Checkpoints are keyed by a fingerprint of the dataset **and the embedding model**,
so changing `PROBAS_EMBEDDING_MODEL` intentionally invalidates the old checkpoint.
Cache files from older code versions are purged automatically on startup.
If the raw dataset directory is absent but a prebuilt bundle is present under
`indexes/probas_rag/`, the app loads that bundle directly — this is what makes a
deployment that ships only the prebuilt index (e.g. a Hugging Face Space) work
without re-embedding.
### Tracking build progress and ETA
While embedding, the app logs a live line per wave:
```
Embedded 1440/23172 records (6.2%) | 3.1 rec/s | elapsed 7m42s | ETA 1h56m
```
To check durable progress (what a restart would resume from) from a second terminal:
```bash
python check_progress.py
```
## Deploying to Hugging Face Spaces
See [DEPLOY_HF.md](DEPLOY_HF.md) for the full step-by-step. In short:
1. Set `OPENAI_API_KEY` as a **Space secret** (never commit it).

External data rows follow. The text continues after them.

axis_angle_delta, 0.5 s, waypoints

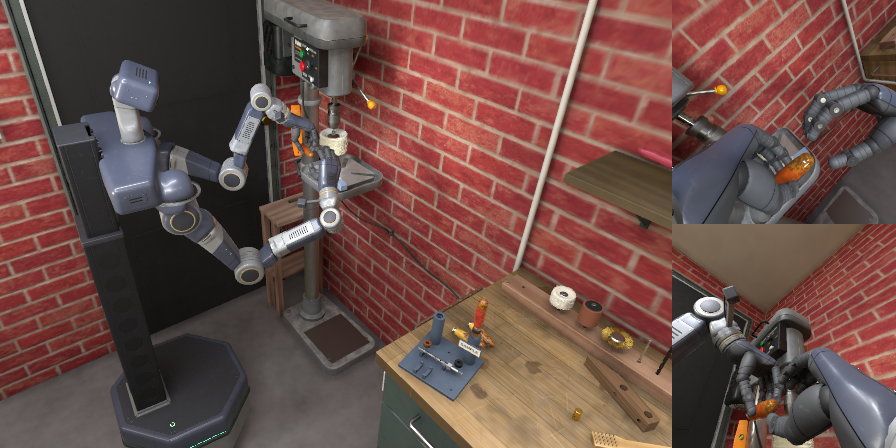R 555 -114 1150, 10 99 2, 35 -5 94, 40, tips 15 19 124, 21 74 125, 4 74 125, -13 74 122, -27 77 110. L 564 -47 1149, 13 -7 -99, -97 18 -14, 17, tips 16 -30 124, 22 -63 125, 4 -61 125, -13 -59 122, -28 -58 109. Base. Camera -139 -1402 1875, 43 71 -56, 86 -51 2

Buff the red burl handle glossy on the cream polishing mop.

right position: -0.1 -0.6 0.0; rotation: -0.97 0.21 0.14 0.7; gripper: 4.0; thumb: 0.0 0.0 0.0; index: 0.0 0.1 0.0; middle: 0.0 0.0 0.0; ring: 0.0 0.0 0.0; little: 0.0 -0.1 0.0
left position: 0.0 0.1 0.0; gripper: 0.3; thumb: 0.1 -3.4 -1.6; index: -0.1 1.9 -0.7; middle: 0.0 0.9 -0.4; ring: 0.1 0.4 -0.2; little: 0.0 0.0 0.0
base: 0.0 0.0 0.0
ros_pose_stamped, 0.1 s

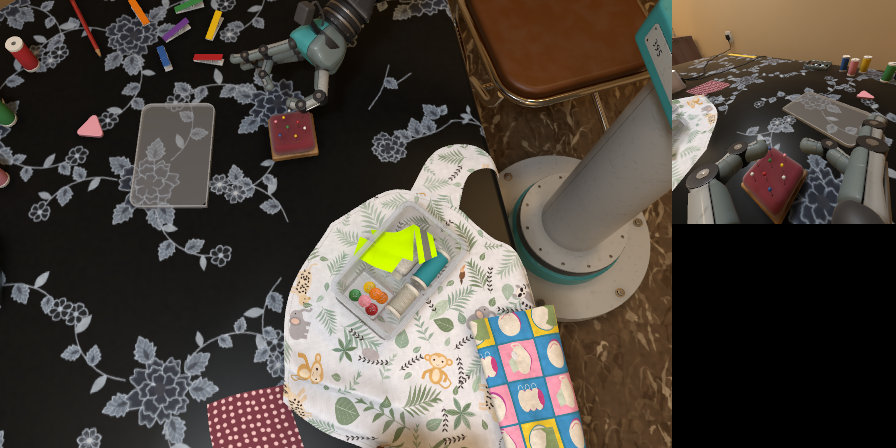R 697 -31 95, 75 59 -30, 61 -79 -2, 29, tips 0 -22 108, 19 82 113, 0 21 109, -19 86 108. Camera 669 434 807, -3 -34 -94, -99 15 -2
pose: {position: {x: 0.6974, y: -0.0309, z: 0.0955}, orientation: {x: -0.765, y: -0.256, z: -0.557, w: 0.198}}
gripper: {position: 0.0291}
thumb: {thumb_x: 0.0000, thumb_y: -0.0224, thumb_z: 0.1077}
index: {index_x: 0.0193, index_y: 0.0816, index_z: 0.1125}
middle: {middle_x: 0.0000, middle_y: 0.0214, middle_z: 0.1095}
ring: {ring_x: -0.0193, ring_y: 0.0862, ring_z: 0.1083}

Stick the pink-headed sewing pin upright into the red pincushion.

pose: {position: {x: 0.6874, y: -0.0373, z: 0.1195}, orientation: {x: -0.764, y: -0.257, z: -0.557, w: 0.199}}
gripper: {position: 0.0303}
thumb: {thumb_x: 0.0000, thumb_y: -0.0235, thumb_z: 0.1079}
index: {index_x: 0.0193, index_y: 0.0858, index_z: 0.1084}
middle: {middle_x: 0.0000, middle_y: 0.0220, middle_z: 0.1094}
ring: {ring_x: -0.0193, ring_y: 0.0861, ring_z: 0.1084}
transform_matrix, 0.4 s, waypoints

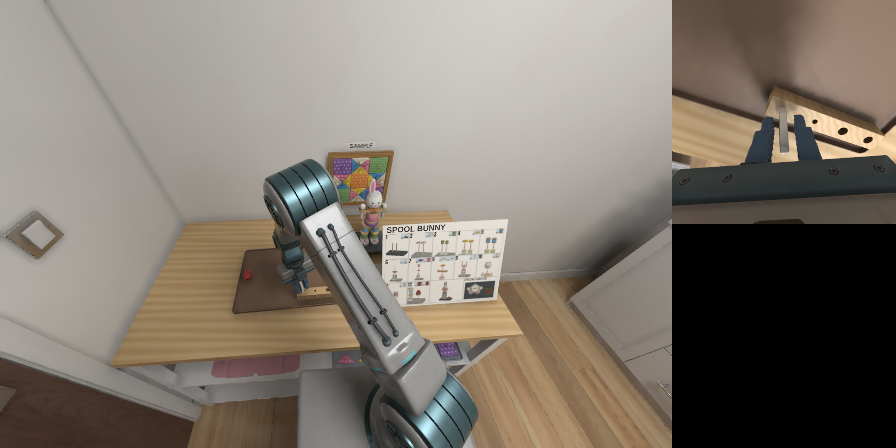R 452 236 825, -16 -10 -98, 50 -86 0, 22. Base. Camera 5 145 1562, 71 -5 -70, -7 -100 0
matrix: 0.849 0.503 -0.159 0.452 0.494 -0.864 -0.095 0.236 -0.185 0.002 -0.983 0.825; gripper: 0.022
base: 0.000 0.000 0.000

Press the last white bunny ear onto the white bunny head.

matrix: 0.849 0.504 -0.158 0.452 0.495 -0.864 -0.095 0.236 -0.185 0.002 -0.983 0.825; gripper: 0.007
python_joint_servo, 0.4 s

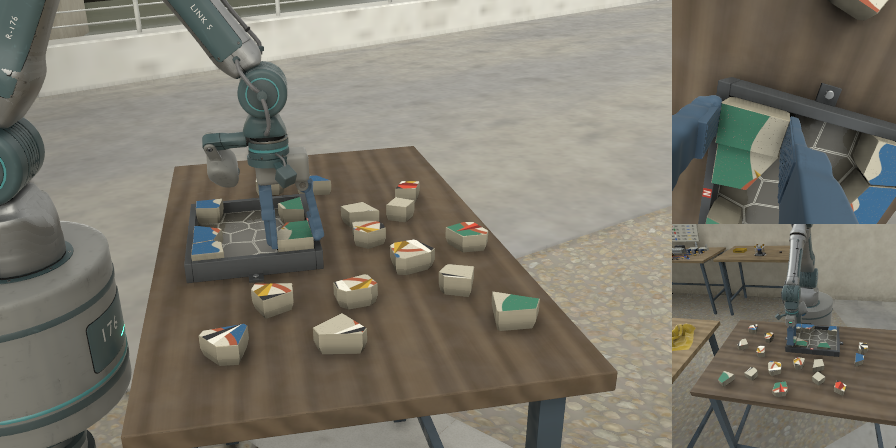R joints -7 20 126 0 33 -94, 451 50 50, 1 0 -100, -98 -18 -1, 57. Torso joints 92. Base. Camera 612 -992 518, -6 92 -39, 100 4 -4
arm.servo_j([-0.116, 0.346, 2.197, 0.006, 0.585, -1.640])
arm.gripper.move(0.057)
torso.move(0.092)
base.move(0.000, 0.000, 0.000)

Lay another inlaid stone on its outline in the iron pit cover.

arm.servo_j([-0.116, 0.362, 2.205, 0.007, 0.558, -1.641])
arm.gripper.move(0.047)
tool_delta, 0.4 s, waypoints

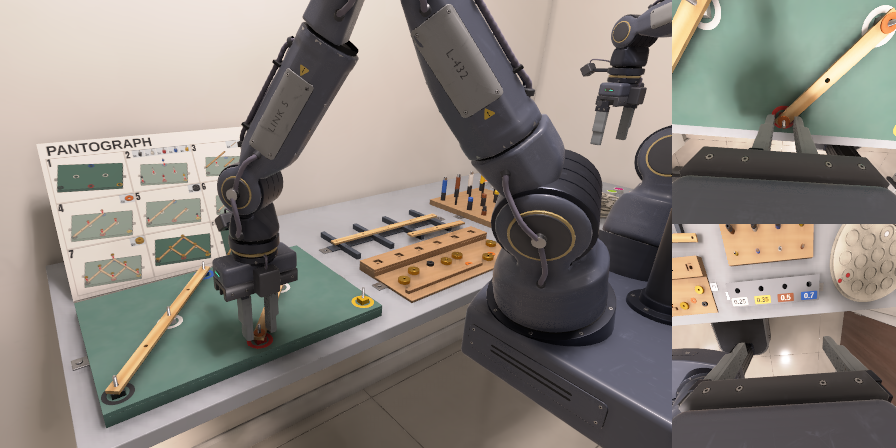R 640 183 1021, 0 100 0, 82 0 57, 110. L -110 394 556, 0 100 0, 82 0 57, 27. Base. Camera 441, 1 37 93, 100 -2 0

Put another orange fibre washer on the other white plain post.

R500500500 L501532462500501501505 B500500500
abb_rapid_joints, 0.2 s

2. Commit the prebuilt index under `indexes/probas_rag/` via Git LFS (the
`.gitattributes` already tracks it) so the Space starts without re-embedding
and without shipping the 1.2 GB raw dataset.
3. Push to the Space remote.
## Data and cache
The dataset folder is read directly from [probas_processes_by_classification_rag_json](probas_processes_by_classification_rag_json). The generated cache is stored under `indexes/probas_rag/` and is safe to delete when rebuilding from scratch.